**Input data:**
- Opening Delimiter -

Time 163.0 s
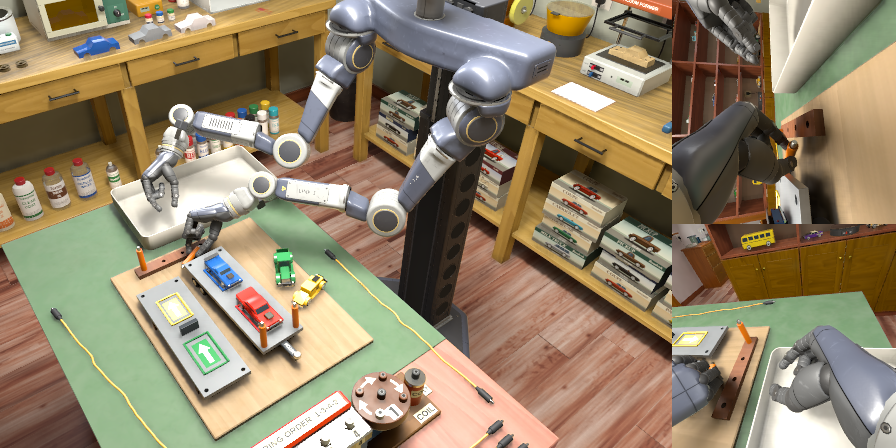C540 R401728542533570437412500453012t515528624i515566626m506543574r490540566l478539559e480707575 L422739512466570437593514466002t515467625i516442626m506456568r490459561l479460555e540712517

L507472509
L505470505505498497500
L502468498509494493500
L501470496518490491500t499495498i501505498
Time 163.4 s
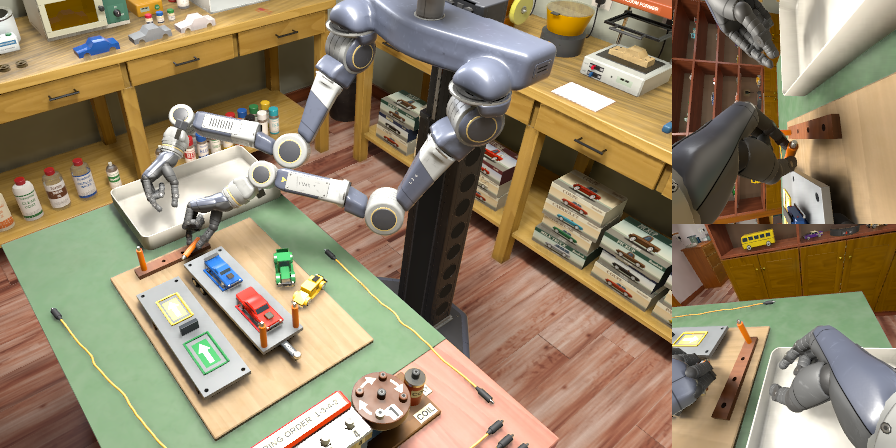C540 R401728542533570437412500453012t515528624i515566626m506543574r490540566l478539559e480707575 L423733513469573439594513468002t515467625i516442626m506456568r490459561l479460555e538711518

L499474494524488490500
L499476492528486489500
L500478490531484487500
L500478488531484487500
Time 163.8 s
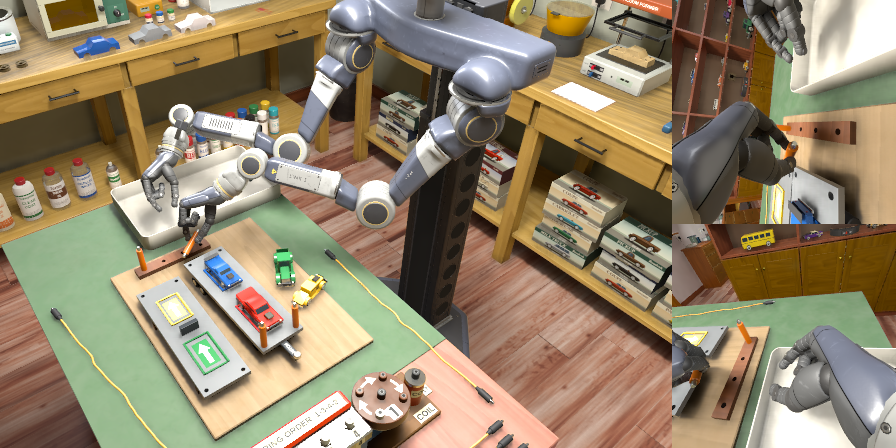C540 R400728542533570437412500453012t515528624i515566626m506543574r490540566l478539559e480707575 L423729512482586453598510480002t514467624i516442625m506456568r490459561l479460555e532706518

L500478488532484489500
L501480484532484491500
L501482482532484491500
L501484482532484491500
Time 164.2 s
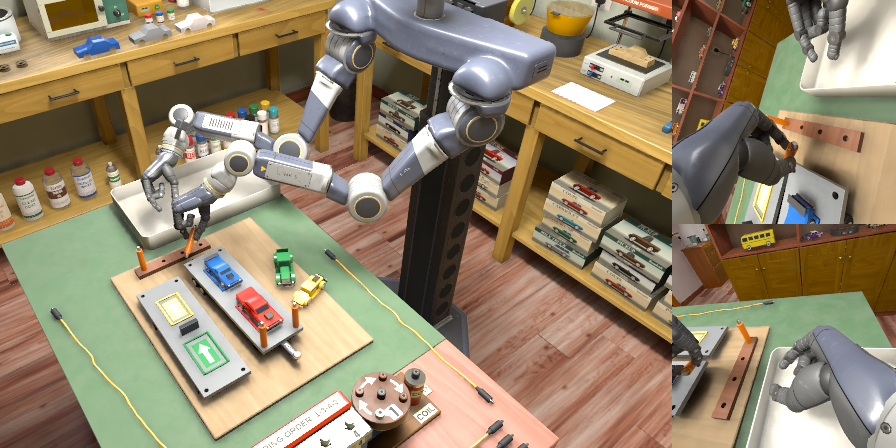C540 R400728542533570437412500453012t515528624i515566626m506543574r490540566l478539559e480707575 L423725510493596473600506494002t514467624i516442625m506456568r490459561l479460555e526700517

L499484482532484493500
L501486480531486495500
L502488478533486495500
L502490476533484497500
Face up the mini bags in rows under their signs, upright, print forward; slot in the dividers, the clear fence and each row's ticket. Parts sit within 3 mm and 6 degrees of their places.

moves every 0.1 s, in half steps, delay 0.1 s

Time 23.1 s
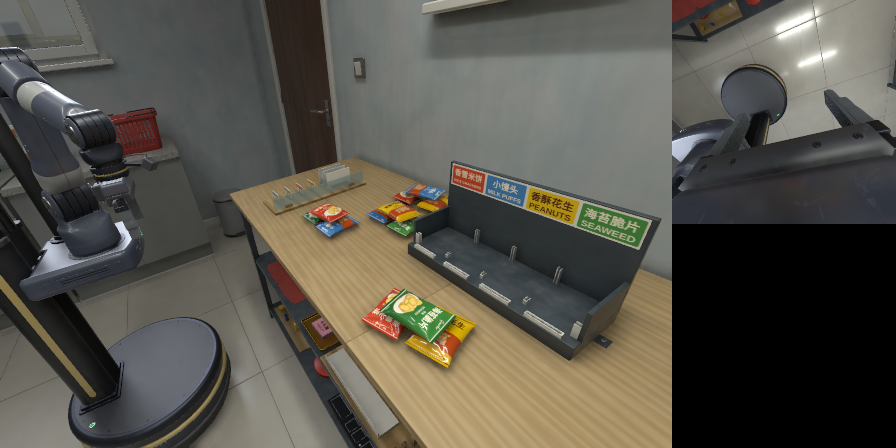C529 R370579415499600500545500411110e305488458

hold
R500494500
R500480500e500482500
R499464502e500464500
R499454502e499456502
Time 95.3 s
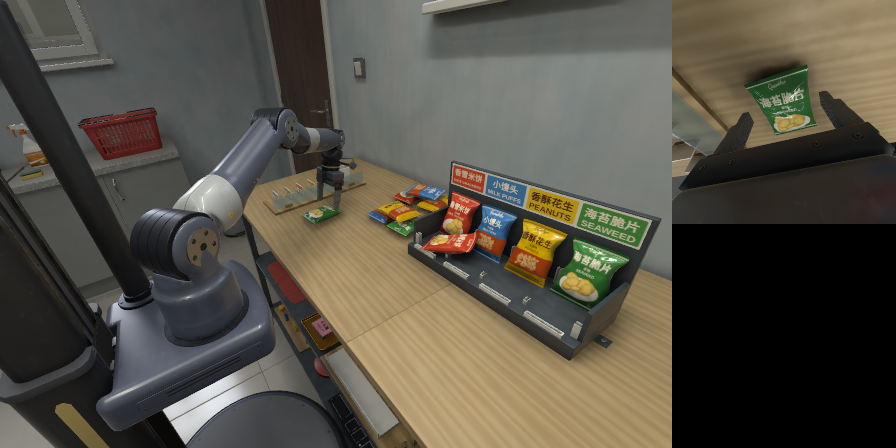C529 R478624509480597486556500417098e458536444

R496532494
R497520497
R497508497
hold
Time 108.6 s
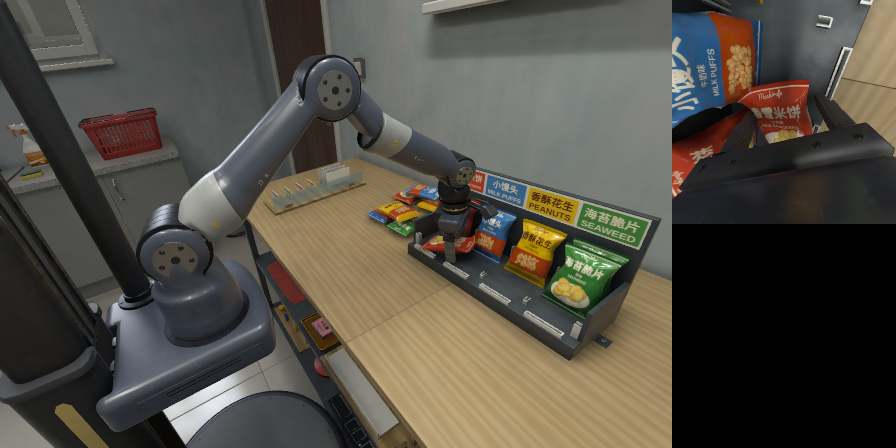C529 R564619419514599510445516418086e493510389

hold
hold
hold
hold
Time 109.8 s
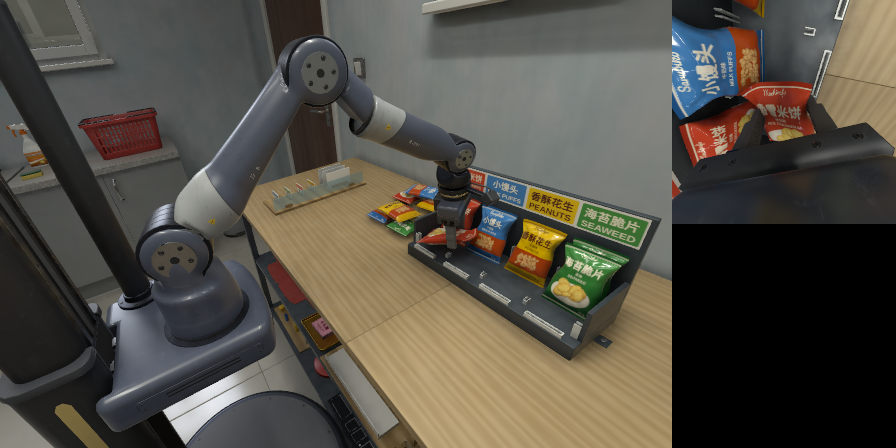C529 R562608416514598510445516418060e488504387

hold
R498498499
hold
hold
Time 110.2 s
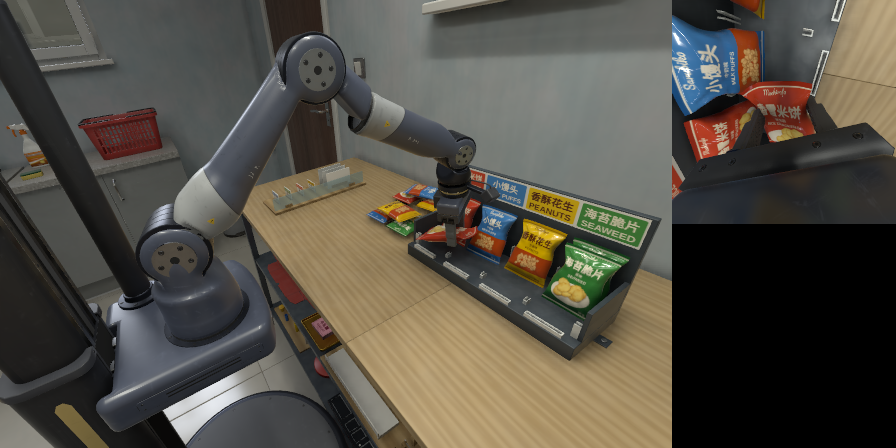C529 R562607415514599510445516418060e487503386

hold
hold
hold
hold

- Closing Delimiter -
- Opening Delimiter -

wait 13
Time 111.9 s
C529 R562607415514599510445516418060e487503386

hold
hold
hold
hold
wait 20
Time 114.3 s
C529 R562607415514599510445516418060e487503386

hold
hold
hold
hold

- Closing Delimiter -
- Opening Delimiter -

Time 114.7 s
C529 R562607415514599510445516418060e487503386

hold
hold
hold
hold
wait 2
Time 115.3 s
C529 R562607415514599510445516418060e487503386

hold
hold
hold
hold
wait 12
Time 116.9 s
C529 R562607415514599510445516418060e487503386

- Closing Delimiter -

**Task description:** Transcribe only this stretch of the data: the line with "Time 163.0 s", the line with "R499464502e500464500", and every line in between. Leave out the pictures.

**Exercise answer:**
Time 163.0 s
C540 R401728542533570437412500453012t515528624i515566626m506543574r490540566l478539559e480707575 L422739512466570437593514466002t515467625i516442626m506456568r490459561l479460555e540712517

L507472509
L505470505505498497500
L502468498509494493500
L501470496518490491500t499495498i501505498
Time 163.4 s
C540 R401728542533570437412500453012t515528624i515566626m506543574r490540566l478539559e480707575 L423733513469573439594513468002t515467625i516442626m506456568r490459561l479460555e538711518

L499474494524488490500
L499476492528486489500
L500478490531484487500
L500478488531484487500
Time 163.8 s
C540 R400728542533570437412500453012t515528624i515566626m506543574r490540566l478539559e480707575 L423729512482586453598510480002t514467624i516442625m506456568r490459561l479460555e532706518

L500478488532484489500
L501480484532484491500
L501482482532484491500
L501484482532484491500
Time 164.2 s
C540 R400728542533570437412500453012t515528624i515566626m506543574r490540566l478539559e480707575 L423725510493596473600506494002t514467624i516442625m506456568r490459561l479460555e526700517

L499484482532484493500
L501486480531486495500
L502488478533486495500
L502490476533484497500
Face up the mini bags in rows under their signs, upright, print forward; slot in the dividers, the clear fence and each row's ticket. Parts sit within 3 mm and 6 degrees of their places.

moves every 0.1 s, in half steps, delay 0.1 s

Time 23.1 s
C529 R370579415499600500545500411110e305488458

hold
R500494500
R500480500e500482500
R499464502e500464500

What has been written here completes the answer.